10 replies to this topic

[bonanova]

Arrange six quarters around the perimeter of a central quarter,
and twelve more around the new perimeter. That makes six rows
of 3 coins, six rows of 4 coins and three rows of 5 coins.

Number each coin with a different number from 1-19 so that
the same sum is achieved along all fifteen rows.

What is that sum?

OK now that we have that settled, find the numbers.

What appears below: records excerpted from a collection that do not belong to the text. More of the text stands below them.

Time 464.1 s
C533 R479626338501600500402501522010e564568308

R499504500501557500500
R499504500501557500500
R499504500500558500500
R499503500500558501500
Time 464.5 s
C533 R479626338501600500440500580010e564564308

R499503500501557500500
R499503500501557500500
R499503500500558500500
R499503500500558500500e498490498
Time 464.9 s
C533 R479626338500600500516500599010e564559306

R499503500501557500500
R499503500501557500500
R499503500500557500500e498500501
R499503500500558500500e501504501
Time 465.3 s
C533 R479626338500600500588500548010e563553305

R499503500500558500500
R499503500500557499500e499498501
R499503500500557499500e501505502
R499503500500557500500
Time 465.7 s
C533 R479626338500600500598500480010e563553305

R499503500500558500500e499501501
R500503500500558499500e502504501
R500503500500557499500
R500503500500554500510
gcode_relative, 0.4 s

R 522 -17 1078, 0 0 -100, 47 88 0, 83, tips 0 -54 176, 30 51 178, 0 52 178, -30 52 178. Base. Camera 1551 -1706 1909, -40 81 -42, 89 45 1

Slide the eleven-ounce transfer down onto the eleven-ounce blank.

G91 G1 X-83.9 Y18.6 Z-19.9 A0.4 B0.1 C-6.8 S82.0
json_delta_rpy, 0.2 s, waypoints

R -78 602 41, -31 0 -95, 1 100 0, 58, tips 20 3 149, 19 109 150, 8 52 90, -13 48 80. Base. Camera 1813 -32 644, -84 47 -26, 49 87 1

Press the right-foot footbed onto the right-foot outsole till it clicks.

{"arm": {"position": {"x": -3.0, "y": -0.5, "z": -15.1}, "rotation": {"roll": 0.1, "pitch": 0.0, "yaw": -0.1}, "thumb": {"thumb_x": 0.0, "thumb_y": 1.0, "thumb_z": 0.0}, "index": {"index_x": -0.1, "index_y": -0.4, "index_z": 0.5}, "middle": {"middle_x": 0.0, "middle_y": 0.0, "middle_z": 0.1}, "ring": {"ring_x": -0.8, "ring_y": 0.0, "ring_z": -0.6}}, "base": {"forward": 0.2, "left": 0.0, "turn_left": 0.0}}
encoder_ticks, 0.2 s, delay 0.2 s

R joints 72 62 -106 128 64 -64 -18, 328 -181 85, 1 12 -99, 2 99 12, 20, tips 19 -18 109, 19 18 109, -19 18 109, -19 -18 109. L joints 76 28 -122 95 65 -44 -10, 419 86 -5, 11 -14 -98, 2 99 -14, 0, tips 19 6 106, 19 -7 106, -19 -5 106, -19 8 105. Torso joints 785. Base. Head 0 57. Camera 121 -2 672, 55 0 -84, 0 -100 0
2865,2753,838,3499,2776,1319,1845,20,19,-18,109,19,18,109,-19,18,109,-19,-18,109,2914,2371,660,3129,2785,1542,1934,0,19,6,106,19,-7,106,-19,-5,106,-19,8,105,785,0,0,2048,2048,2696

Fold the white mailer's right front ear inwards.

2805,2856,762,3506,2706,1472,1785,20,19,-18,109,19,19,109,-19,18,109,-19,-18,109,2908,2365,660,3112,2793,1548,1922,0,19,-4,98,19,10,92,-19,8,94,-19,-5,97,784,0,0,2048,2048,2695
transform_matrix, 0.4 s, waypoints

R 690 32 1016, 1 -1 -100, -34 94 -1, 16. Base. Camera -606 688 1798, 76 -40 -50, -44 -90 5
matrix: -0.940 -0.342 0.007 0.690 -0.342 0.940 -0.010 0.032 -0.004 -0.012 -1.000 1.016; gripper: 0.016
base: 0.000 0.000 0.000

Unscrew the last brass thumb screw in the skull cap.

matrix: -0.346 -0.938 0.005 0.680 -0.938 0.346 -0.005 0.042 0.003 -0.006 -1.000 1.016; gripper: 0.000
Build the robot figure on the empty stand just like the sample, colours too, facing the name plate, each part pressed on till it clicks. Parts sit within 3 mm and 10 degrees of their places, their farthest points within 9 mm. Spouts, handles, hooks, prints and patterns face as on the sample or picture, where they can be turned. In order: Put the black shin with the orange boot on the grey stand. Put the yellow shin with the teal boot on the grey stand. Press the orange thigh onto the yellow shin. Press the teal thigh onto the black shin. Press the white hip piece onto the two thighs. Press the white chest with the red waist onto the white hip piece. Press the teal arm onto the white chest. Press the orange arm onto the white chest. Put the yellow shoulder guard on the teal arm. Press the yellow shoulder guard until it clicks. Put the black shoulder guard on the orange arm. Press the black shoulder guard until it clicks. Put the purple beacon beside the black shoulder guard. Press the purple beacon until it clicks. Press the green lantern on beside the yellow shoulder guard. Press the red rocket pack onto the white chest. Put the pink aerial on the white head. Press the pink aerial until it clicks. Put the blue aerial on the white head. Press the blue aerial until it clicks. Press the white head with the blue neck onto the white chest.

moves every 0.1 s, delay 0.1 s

Edited by bonanova, 06 March 2009 - 01:36 PM.
Add the final question

[Merrick]

Spoiler for Here is my try

Totaling the coins (1 - 19) = 190
In one direction you have 5 rows (with 3,4,5,4,3 coins)
The total in all these rows has to be 190. So the sum of one row is 190/5 = 38

The question would be a lot harder if you wanted to know the filled in hexagon :-)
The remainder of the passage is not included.